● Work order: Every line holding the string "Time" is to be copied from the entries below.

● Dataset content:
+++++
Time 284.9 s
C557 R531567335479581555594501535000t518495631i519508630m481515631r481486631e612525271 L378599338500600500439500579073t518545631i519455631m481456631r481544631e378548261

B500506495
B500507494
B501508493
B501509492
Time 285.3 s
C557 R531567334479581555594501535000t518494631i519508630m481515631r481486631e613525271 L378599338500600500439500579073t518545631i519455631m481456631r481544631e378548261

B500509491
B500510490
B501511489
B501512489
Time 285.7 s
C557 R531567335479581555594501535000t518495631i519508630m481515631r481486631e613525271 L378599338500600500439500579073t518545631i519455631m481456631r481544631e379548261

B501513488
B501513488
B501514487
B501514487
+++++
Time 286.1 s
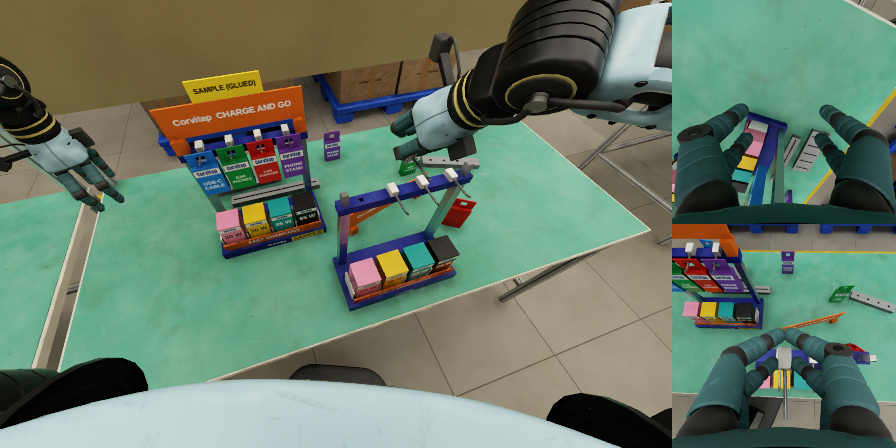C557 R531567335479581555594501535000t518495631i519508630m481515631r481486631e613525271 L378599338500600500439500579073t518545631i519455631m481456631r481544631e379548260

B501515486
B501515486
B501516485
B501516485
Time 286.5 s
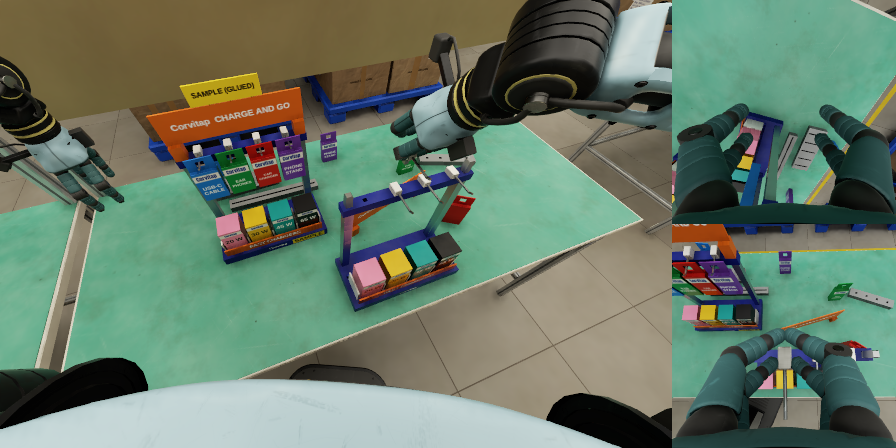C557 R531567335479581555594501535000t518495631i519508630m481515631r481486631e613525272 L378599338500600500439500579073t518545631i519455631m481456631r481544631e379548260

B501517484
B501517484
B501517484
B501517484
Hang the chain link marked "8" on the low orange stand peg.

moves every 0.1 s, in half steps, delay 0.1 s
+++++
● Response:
Time 284.9 s
Time 285.3 s
Time 285.7 s
Time 286.1 s
Time 286.5 s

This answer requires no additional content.